It’s hard not to be gloomy about the future in the face of furious ignorance from conservatives like that. And it’s not like they’re a minority; since Reagan, the Republican party has migrated far rightward and crazy-ward until now it looks like they’re almost all like that.
Should you have the grave misfortune to find yourself inadvertently Republican, you have my sympathy. And my advice: get out of the crazy party.
Reason 5: Vaccine miracles, disinfromation curses
The redoubtable Helen Branswell, writing at STAT News, catalogs some of the ways in which the COVID-19 vaccines have been exactly what we mean when we say “miraculous” [7]:
- Record breaking efficacy at 90% and above, developed with record shattering speed. Just go back and read some of the early posts on this crummy little blog that nobody reads (CLBTNR), and you’ll see me gushing about that too (here, here, here, here, here, here,). Well done, vaccine makers.
- Also, in a bit under 1 year, we’ve managed to vaccinate 55% of the entire human species! Yes: that’s too little, we haven’t done it equitably, we’ve done it too slowly to prevent variants, and so on. We’ll eventually do the right thing there (after, in the alleged words of Winston Churchill, “exhausting all possible alternatives”).
- Vaccination has saved millions of lives, just in the US; many more world-wide.
- We had a solid foundation in mRNA research, just poised to bear fruit at the exact moment it was needed. “Miracle” is, if anything, an understatement here.
- Branswell closes by quoting Ana Durbin, director of the Center for Immunization Research
at Johns Hopkins:
We’ve demonstrated that, given the resources, you can develop, evaluate, produce, and distribute a totally novel vaccine to hundreds of millions, if not billions of people, given a huge effort and extensive financial resources.
So why aren’t we all celebrating in the streets, with smiles all around? Good job, right?
Well… sort of.
As the Washington Post editorial board pointed out yesterday [8], while we have miraculous vaccines, we labor under the self-inflicted curse of disinformation. (And “self-inflicted wounds are the slowest to heal”, as I hate to realize but always say anyway.) People just cannot stop saying stupid stuff about vaccines even when it costs lives. If you were to tell me the anti-vax disinformation campaign were found to be an act of terrorism by a hostile foreign power, I would of course want to see evidence, but I would be favorably disposed toward this explanation.

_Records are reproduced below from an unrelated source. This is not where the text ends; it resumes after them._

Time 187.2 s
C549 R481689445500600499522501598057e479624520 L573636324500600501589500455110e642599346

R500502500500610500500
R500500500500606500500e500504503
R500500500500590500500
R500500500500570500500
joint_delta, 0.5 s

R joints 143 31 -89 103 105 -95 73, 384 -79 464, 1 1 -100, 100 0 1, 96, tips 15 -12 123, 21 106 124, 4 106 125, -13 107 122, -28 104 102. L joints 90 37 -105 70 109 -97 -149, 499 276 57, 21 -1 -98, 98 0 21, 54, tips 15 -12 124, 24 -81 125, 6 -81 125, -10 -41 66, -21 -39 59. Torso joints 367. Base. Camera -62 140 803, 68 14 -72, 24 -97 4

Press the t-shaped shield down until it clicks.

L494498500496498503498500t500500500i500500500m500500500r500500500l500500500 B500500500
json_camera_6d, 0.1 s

They start by quoting Helen Branswell (“freaking miracle”). But then:
- 5% of people think the vaccines contain microchips (but see Dr. Pip previously in this CLBTNR),
- 7% thought the vaccines use aborted fetal cells,
- 8% thought the vaccines could alter human DNA,
- 10% thought the vaccines could cause infertility…
…and 46% were “uncertain” about at least one of those 4 lies.
On the Republican propaganda channel Fox News, Tucker Carlson apparently compared vaccine mandates to the Nazi medical experiment/torture acts of Nazi Germany, on Jan 21, according to the WaPo (op. cit.). Somehow, Republicans trust that more than they trust vaccination!
Hence… a gloomy outlook here at Chez Weekend. We cannot long survive with that sort of disinformation sewage pumped at high pressure into the minds of half of US citizens.
Reason 6: Racist violence from police
Look, the US is a racist country. Just get over it. Then set about fixing it.
Unfortunately, in the meantime, we have to deal with our police forces as they currently exist. They have a regrettable tendency to be right-wing white supermacists, prone to violence since they view themselves as an occupying army. The number of pointless beatings and murders of Black Americans is distressing, of course, but nothing new. It’s just that we now have video on our phones so we capture it. That’s why cops so doggedly resist the right of the public to video them while on duty: it makes it much harder to cover up later.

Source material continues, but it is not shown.